Dumaresq, like the young Charles Lempriere, was fired up with progressive political views at first, but as Lempriere became the despot when appointed as Lieut-Bailiff, so Dumaresq gradually lost his reforming zeal after he was elected as Constable of St Peter in 1776 and became a champion of smugglers’ rights.

Political parties

Nevertheless, he is most remembered as the founder of the Jeannots Political Party, which was more usually referred to as the Magots or cheese mites, which was bitterly opposed to the Charlots faction of Charles Lempriere.

Much of the bitterness derived from personal and petty family feuds but the Magots became powerful in the States and Charles Lempriere resigned as Lieut-Bailiff in 1781, the same year that the French invaded and briefly captured the Island. Lempriere’s son took over as Lieut-Bailiff in a weakened Royal Court.

The Magots were also responsible for the appearance of Le Magazin monthly newspaper in 1784 and La Gazette De L’Ile de Jersey in 1786.

Le Magazin survived for less than a year because it published some particularly critical attacks on Charles Lempriere and the editor Mathieu Alexandre was prosecuted for criminal libel.

Later the Magots became known as the Rose Party and the Charlots the Laurel Party.
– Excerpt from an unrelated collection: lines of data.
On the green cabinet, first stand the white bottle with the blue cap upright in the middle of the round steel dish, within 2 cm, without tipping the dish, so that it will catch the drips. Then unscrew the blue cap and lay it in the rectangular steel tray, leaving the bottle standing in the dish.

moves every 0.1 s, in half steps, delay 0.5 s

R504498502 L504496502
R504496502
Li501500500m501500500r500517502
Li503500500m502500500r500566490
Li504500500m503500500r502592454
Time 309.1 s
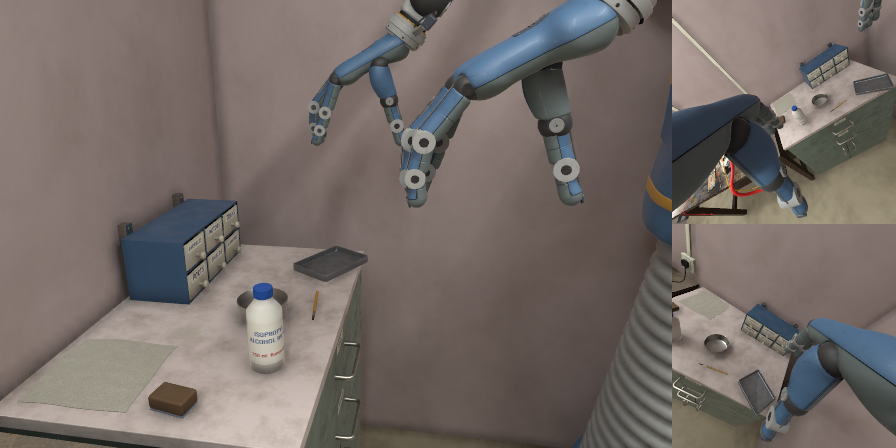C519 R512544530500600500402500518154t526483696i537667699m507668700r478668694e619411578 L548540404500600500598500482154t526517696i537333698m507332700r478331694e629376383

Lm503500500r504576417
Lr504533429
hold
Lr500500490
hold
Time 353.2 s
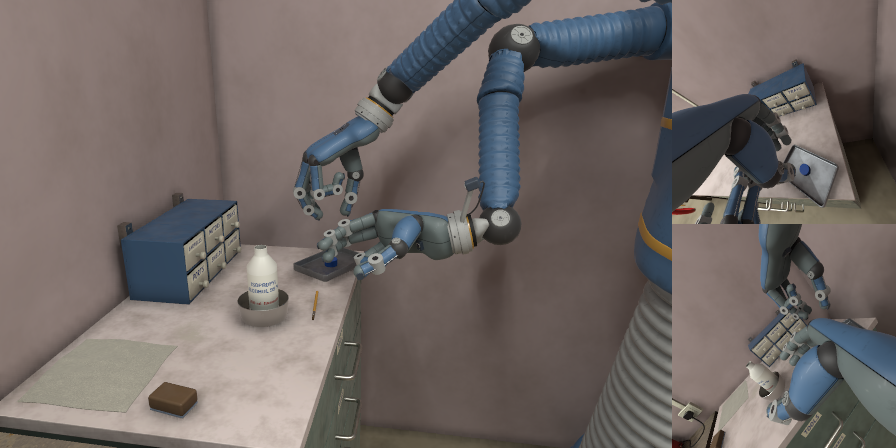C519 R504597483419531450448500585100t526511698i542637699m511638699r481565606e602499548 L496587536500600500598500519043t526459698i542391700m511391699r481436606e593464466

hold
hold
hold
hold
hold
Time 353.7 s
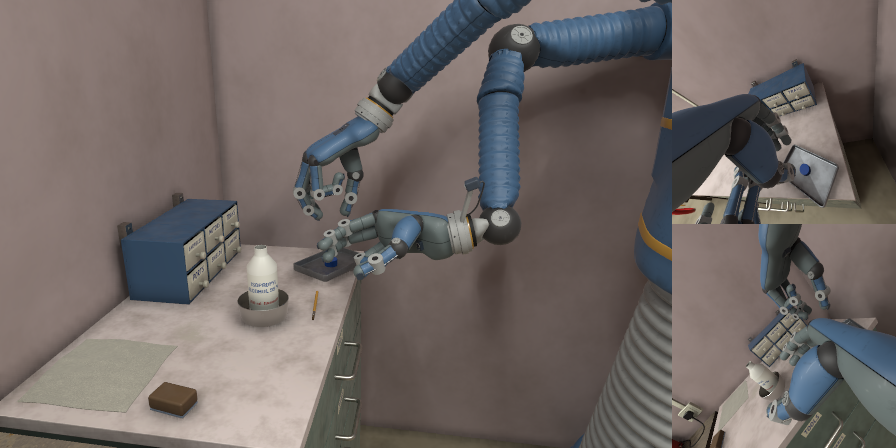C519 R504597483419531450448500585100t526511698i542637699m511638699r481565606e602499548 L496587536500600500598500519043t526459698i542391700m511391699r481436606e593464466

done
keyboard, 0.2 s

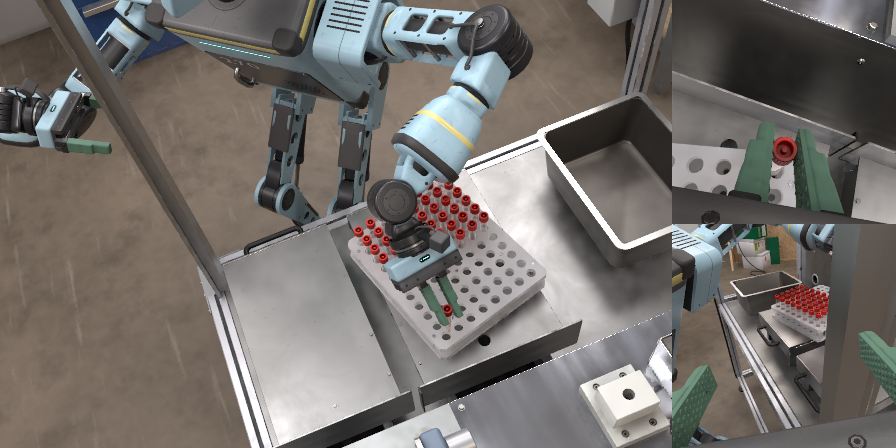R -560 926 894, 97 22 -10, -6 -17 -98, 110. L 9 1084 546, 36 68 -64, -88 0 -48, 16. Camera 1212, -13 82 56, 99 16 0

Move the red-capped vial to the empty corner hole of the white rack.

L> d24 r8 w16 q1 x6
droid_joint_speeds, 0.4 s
Personal and family feuds were such that whole communities were divided along party lines. The Parishes of St Ouen, Trinity, Grouville and St Clement were predominantly Laurel in 1846 and of the remainder only St Brelade was neutral.

During the mid 19th century, Abraham Le Cras emerged as a dedicated political reformer, campaigner and publisher of books and newspapers.

The need for change and reform in Jersey has not been diminished by time.